“Shit!” says Nathaniel Hall as people take their seats at Oxford’s North Wall, having already seen the performer’s legs and feet poking out from under a duvet. “Talk amongst yourselves,” he suggests, hurriedly trying to tidy up last night’s party. He calls out to technical manager Joel Clements, “Can we get some music on? Loosen this lot up a bit.” Wham!’s ‘Club Tropicana’ plays and he finds a baggie left behind by a partygoer, which he dips into – “Be rude not to…”

It’s a comedic take on a dark period in Hall’s life, when the theatre-maker was partying and taking drugs to mask pain. For he’d been keeping a secret for over a decade: Hall is HIV+. He was diagnosed about two weeks after his 17th birthday and caught the virus the first time he had sex.

We listen to the drug-fuelled figure talk old condoms and kangaroo vaginas for a bit, then there’s a boom and he’s captured by a spotlight, his voiceover sounds: “This is not me at my best, folks.” What follows is the story of how he got HIV, its often frightening impact on his mental health, and his mission to educate people about it.

In the early stages we witness toy babies and silly string representing vomit and diarrhoea. Later, the actor captivatingly swallows pills topped with powder out of a cereal bowl, and the audience join him in a candlelit vigil remembering the 35 million people who have died from AIDS and standing in solidarity with the 38 million people who live with HIV. One of the production’s most moving parts is possibly its simplest: a list of things that happened after Hall’s diagnosis. In no particular order, it includes “I went to university and got a degree in theatre and performance”, “my sister developed epilepsy” and, a number of times, “I tried to tell Mum and Dad.”

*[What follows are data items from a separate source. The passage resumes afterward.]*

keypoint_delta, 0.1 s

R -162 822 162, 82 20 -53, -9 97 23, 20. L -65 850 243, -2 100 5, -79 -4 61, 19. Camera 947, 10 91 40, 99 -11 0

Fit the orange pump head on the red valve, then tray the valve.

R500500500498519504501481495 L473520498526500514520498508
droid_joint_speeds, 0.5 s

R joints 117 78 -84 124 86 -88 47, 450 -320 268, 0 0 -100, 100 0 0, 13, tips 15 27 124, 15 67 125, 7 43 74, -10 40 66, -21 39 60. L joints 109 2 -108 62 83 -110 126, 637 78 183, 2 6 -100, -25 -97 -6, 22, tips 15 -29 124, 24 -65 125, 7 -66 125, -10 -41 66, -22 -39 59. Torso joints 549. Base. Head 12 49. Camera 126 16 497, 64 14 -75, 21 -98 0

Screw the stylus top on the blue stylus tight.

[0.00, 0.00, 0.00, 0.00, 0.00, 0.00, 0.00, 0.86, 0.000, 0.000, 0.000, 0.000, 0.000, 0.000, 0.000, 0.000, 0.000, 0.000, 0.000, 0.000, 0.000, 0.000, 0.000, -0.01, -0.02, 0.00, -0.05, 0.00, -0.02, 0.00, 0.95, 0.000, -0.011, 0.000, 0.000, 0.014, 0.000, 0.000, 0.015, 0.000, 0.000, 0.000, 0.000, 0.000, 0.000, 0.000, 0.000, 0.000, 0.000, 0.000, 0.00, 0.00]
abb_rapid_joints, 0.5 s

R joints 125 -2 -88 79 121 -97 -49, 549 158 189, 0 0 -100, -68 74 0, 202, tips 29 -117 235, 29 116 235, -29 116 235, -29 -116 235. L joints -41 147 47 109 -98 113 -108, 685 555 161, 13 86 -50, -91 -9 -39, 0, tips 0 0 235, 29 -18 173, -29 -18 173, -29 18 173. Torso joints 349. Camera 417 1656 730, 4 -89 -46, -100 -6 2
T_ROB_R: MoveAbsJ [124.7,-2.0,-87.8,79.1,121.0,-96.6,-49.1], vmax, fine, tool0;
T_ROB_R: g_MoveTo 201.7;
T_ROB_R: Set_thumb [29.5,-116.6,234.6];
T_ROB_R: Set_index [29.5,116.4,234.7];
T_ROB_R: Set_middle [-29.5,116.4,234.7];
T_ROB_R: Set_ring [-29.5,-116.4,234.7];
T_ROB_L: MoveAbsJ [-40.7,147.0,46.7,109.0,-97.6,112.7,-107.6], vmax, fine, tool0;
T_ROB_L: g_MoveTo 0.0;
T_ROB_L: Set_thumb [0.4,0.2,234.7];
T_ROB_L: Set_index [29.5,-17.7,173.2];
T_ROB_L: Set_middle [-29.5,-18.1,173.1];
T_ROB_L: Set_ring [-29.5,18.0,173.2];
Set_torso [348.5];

First Time’s original production featured a glitter curtain with pink triangle motif. Here it’s replaced with a large neon-light triangle, though still symbolic of the pink triangle used by the Nazis to mark gay men. A hospital screen stands stage right which, as well as being a suitable backdrop for the GUM clinic waiting room, has other uses during the show. For example, it becomes a playing board for the quiz where Hall presents two scenarios and asks the audience to choose which one is more likely to result in catching HIV. It’s an informative segment: we’re told two-thirds of all new infections come from people who don’t know their HIV status; we hear about PrEP – the drug that is 98% effective at stopping you contracting HIV; and Hall tells us because he is on effective treatment for HIV and his viral load is undetectable, the risk of transmission is reduced by 100%.

Phil Collins also crops up in this part – scenario: sex with Phil Collins using a condom – coincidentally, Steve Hackett Genesis Revisited was playing Oxford’s New Theatre the same night.